Exactly. Which is sorta the point. They don't. Which so often leads to not making bad decisions (sell or trim) based on short term information. That's very hard for humans to accept and practice. They think they need the information, but actually they don't to be really successful at investing. Which is sorta where TMF started out.
conifer
No. of Recommendations: 0
I suppose it would have been rational to advocate a fancier investment strategy
To say what´s obvious anyway: ´Rational´ if your only objective and criterion simply was to make the greatest possible profit, no matter what, which nobody here would believe it was.
you seem to have a lot of fairly sophisticated ideas that a lot of people would pay to have access to.
It´s a matter of age.

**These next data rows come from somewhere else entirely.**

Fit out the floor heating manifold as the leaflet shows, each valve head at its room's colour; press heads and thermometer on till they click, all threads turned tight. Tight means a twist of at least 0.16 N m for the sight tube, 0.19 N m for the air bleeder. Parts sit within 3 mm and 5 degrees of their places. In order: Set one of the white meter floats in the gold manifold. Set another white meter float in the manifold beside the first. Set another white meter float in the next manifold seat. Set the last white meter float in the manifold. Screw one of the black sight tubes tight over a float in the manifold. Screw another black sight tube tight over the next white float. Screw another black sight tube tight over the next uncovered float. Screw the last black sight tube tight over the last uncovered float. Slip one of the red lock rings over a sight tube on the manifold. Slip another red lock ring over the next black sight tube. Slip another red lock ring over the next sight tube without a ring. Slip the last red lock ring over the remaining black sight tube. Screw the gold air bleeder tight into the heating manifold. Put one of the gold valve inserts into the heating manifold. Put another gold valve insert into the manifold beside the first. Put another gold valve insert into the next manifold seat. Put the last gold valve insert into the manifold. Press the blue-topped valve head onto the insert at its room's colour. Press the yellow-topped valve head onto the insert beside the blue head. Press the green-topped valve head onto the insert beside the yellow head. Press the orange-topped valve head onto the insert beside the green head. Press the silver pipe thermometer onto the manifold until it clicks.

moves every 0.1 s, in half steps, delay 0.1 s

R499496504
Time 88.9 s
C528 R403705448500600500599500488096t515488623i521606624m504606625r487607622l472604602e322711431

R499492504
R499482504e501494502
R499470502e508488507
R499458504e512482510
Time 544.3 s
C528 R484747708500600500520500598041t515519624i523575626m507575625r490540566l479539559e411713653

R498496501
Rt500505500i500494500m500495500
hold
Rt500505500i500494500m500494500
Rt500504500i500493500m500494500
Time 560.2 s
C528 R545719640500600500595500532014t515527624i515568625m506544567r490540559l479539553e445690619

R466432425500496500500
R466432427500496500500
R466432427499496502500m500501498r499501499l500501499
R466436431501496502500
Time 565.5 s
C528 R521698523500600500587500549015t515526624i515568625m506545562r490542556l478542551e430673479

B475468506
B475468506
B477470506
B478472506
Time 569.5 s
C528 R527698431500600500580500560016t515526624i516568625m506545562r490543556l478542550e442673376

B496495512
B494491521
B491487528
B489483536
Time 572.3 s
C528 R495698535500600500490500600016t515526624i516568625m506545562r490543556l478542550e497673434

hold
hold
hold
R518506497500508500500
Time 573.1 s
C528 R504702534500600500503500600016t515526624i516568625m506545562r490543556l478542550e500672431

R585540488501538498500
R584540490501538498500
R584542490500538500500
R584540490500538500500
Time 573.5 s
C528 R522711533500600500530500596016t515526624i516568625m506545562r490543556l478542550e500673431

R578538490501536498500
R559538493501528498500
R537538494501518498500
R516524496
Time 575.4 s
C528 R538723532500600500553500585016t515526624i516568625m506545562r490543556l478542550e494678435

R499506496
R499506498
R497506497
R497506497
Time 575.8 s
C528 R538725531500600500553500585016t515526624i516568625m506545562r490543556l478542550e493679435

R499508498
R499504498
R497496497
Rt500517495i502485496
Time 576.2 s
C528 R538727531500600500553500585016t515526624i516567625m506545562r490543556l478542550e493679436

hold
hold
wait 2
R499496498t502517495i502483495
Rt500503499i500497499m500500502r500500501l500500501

Is it Hindu or Chinese who differentiate between 3 stages in Life and the according roles you play, with the middle one centered around family/house and as a necessity coming with that being the earner, and with the last stage being a teacher?
See Zee (MI board) who is in that stage of life. His goal is to educate, and that he is charging for his teachings is to make sure to get motivated students, as unfortunately in a capitalistic society something you give "away" (that word already says it) for free is quickly associated with "must be worthless".
Once at the end of a Yoga teacher training a girl asked Richard Freeman "What do you think of teaching classes for free if one has another job and can afford that?". The answer was "We made the experience this doesn´t work because it´s seen as having no value".
No. of Recommendations: 15
I am surprised, you seem to have a lot of fairly sophisticated ideas that a lot of people would pay to have access to.
+ Bottom detector
+ Options strategies
+ Falling knives ideas
Money management is a terrible way to make a living. If you aren't a sociopath, it's very stressful worrying about your clients' money. The regulatory nonsense burden is beyond description, so you need to be BIG. It suits those able to raise money, not those good at investing, And, of course, it's very difficult. Perhaps my experience is coloured a bit by having started just before the credit crunch : )
My greatest contribution to the industry, in my view, was my fee structure. 12% of any profits after all costs, but any loss I pay the client 2% of losses. No cap and a personal guarantee. It focuses the mind wonderfully. The biggest client, 8 figures for a public company, got double digits after fees in both 2008 and 2009 while fully hedged, so I call that a passable success. (at least I didn't have to give them money). One of my hedge fund clients had a sizeable percentage loss, redeeming during an admittedly bad NAV drawdown. One of my clients overrode my advice and sold WFC at $7.50, probably to Charlie Munger! He still did OK that year overall.